17 September 2014

Thoughts on Body Image

I have been thinking a lot lately about the topic of body image.  Probably  because lately I have also been thinking a lot about my body.  Some thoughts that are mine are below, and I am not claiming to have the answer, or be perfect.  But I just felt like telling you - of course, that does not mean you even have to read any more of this, but if you do, please know that I do not mean to sound superior, OK?

For as long as I can remember, I have been out of the loop, so to speak, on this topic.  I was fortunate as a kid and then again as a teenager to never, ever have my mother say anything about whether I was fat, skinny, tall, short, whatever.  I also am not aware of her ever saying anything like that about my sisters either.  Don't get me wrong, it's not like she was above saying, "Wow, So-and-So looks like she gained weight," or similar, but it was not something she was always talking about.

Now of course, I was surrounded by other people and their parents who seemed obsessed with weight, appearance, boyfriends, etc.  And who longed to look like certain movie stars or models.  Mostly I thought they were kind of stupid.

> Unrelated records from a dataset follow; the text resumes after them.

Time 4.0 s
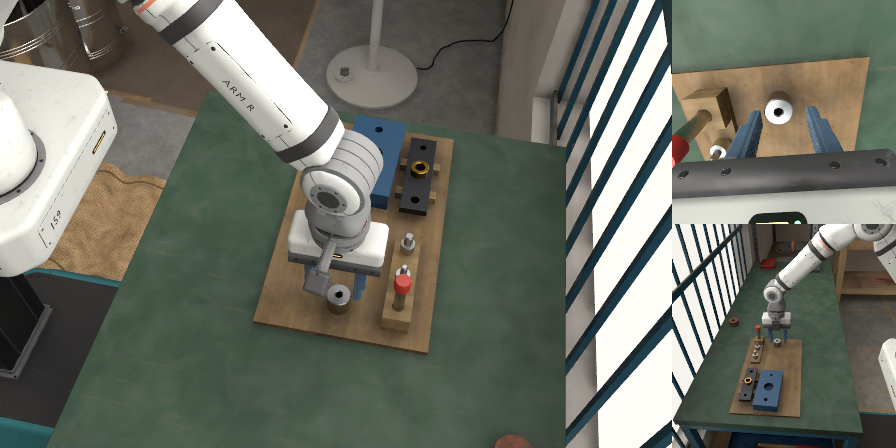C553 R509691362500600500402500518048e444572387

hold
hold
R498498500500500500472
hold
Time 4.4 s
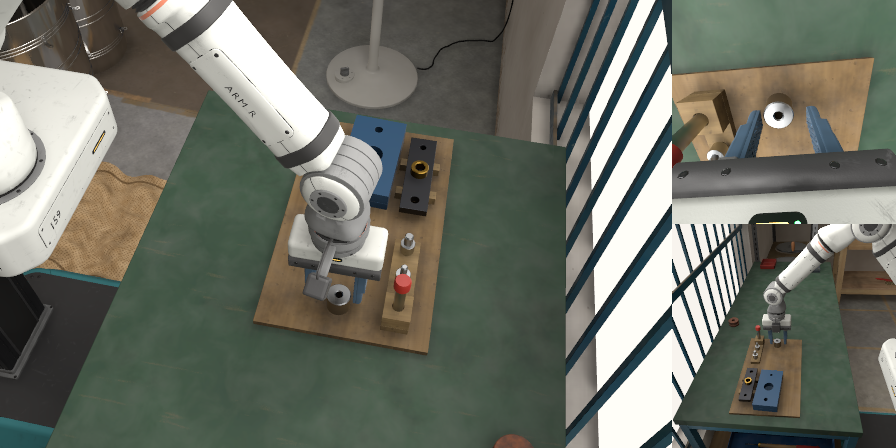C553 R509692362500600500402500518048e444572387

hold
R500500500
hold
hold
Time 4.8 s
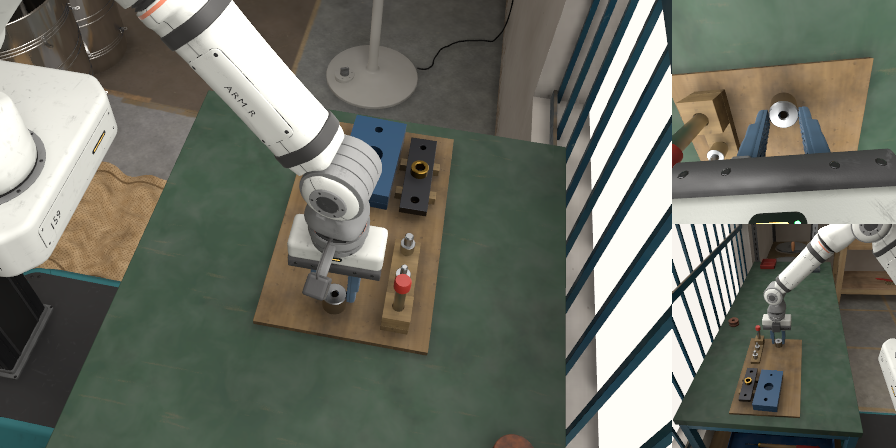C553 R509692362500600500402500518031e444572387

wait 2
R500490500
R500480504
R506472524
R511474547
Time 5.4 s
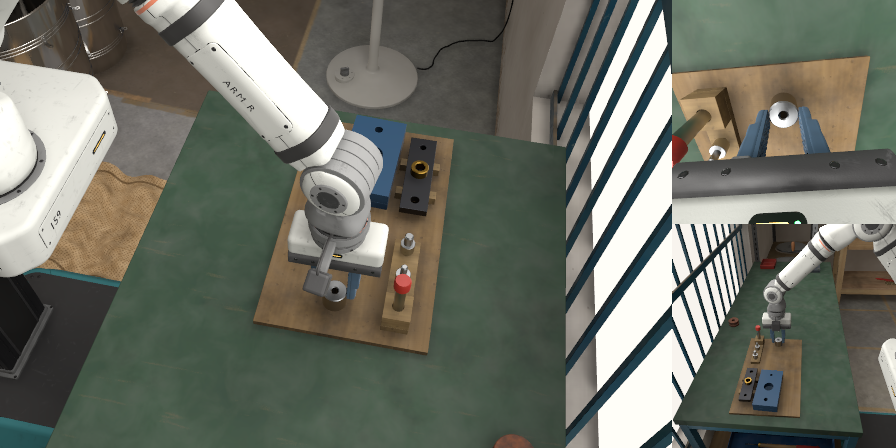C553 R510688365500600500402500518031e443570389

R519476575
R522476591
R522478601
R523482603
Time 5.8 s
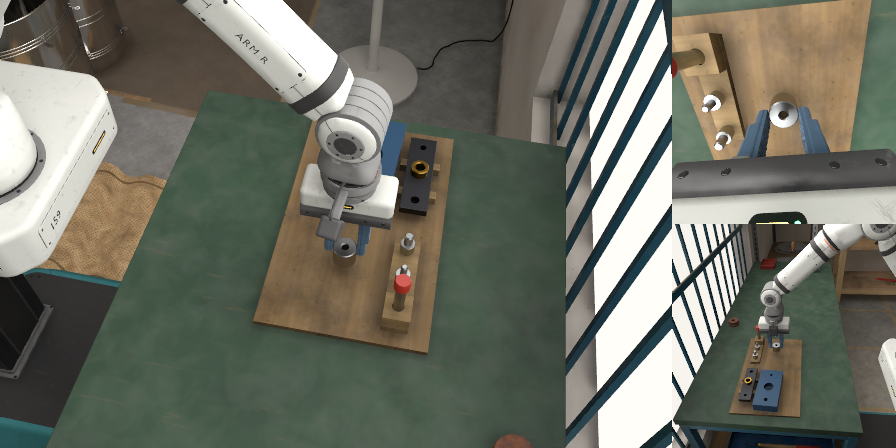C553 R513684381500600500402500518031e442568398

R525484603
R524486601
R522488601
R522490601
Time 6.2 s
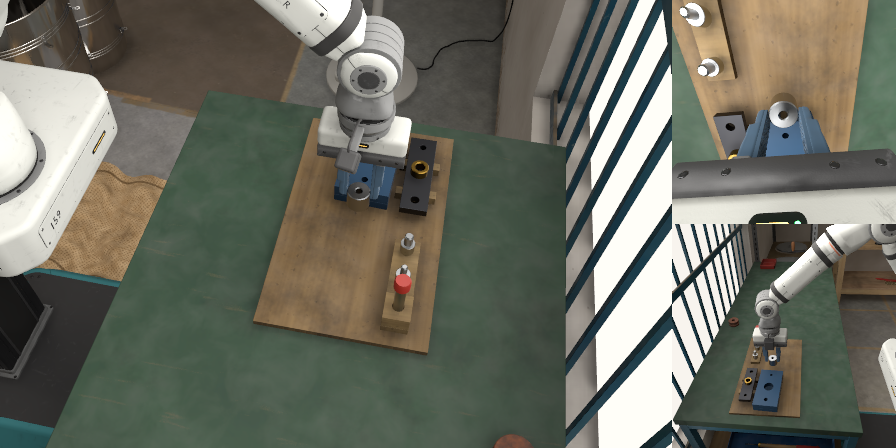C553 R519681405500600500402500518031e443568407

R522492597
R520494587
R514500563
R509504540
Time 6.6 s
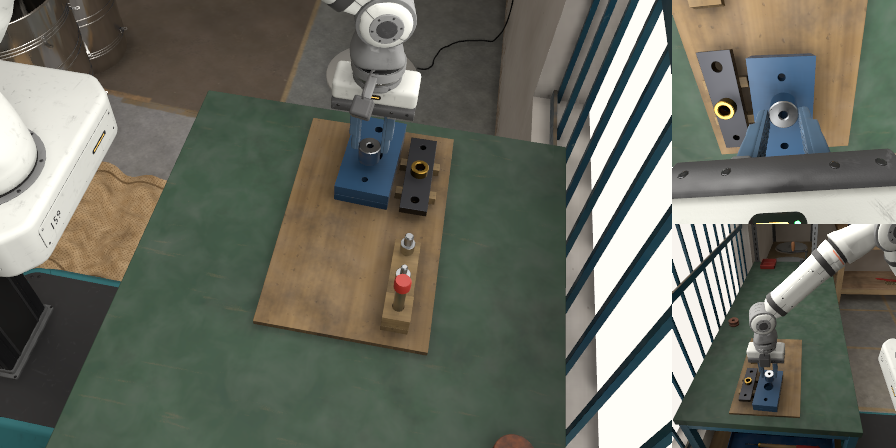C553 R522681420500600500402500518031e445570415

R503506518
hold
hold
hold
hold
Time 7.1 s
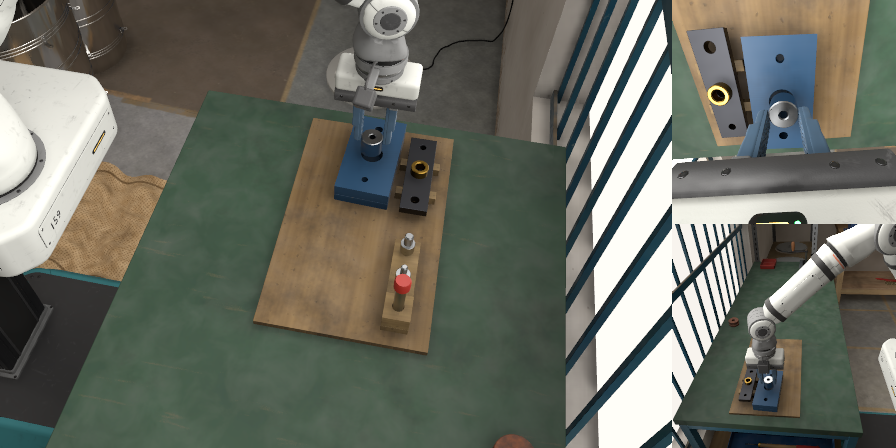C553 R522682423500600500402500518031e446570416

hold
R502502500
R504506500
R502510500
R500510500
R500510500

It really and truly never, ever, occurred to me that I was *supposed* to look anything like women in fashion magazines.  Oh, I would wish I had some of the clothes or shoes, and often I wished I had the hair/hairstyle, but I can truly say that I never saw those women as having anything directly to do with me or how I looked.  And it's not like I was super well-adjusted - trust me, I had (and still have) PLENTY of my own issues!

As an adult, it's definitely been a good thing that I have never been obsessed with body image.  I've certainly been on the cusp of overweight on more than one occasion, and I've also wished plenty of times that I could fit into last year's slacks or jeans.  I've been dismayed when I couldn't, and had to buy new ones in a larger size.  However, I've lived through this without a feeling of shame or devastation.

This has served me well, after several major surgeries.  My body is now a series of scars that look like a road map for medical students who have wanted to practice doing surgery!  Things are messy, misshapen, not the same size, and even puffy.  I always tell The Tim that I have no plans to donate my body to science, since at this point, science already has most of it!

Though I'm not in any way sure that it was a conscious action on the part of my parents, I am grateful that my growing up focused on things other than appearance.  I've never thought I am ravishingly beautiful, but then again, I've never been convinced that I am ugly.  Likewise, I've never worried about being "fat" or what size my clothes happened to be - particularly in relationship to anyone else.

I wish more people could feel this way.  I am not convinced that it's fashion magazines and advertising that are completely to blame for our society's obsession with looks, weight, etc.  I think it was a problem long before Vogue put super-thin supermodels on the cover, or before Kate Moss and/or others were forced on us as the epitome of beautiful women.  For anyone feeling self-conscious about themselves already, or who thinks that what others say about them is the most important thing, I think life must be a series of miserable days, and I wish that they were able to move beyond it.  I'm sure that the barrage of images and messages about body image needing to be a certain way doesn't help.
I don't know that there is an easy answer.  I think that the fault lies within ourselves, and until *we* let it all go, we're gonna keep passing it on to the next generation.  That is what bothers me.  When I think of the mothers of my friends who would tell them not to eat dessert so they wouldn't get fat, or the girls at school who would call others fat, or ugly, or whatever, I am amazed that so many years later, it still happens.  All the time.

If you think of it, and ever find yourself doing it, please stop.  None of us need that kind of criticism and pressure.  We all need a break.

1 comment:

Marie said...

I wish I'd had your experience. I've been on and off diets my entire adult life. I've finally said, Screw it! I'm eating what I want. This culture of perceived perfection is just wrong, not to mention hazardous to the health and self-esteem of young women.